Adding and Removing Packages
When you find a cool tool on the NPM website, you need to "install" it to use it in your code.
There are two main ways to install packages, depending on when you need them.
1. Production Dependencies (--save)
These are the "Main Ingredients." Your website needs these to function for the user. If you are building a calculator, the math library you use is a production dependency.
The Command:
npm install lodash
- What happens? NPM downloads the code into
node_modulesand adds it to the"dependencies"section of yourpackage.json. - Shortcut: You can just type
npm i lodash.
2. Dev Dependencies (--save-dev)
These are the "Kitchen Tools." You need a knife and a pan to cook the meal, but the customer doesn't eat the knife!
"DevDeps" are tools you only use while you are coding (like a tool that auto-refreshes your browser or a code-cleaner).
The Command:
npm install nodemon --save-dev
- Shortcut: You can use
-Das a shortcut:npm i nodemon -D. - Look inside: These will appear in a special
"devDependencies"section in yourpackage.json.

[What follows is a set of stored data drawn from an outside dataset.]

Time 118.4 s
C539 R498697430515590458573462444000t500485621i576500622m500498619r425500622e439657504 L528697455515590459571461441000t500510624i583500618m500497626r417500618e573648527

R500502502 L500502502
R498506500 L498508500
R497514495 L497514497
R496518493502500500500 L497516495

What is this package-lock.json file?
The moment you install your first package, a new, scary-looking file called package-lock.json will appear.
Don't delete it! Think of it as a Security Seal. While package.json says "I need a math library," the package-lock.json says "I need exactly version 4.17.21 of the math library with this specific security ID."
It ensures that if 10 people are working on the same project at CodeHarborHub, everyone has the exact same version of the code.
Removing a Package
If you decide you don't like a tool, don't just delete the folder manually. Use the "clean-up" command:
npm uninstall lodash
This safely removes the code from node_modules and deletes the line from your package.json recipe.
Summary Comparison
| Type | Command | Where it goes | Purpose |
|---|---|---|---|
| Dependency | npm i <name> | "dependencies" | Needed for the website to run. |
| DevDependency | npm i <name> -D | "devDependencies" | Only needed by the developer. |
Summary Checklist
- I can install a package using
npm i. - I understand that
-Dis for tools only I (the developer) use. - I know that
package-lock.jsonis a security lock for versions. - I can use
npm uninstallto keep my project clean.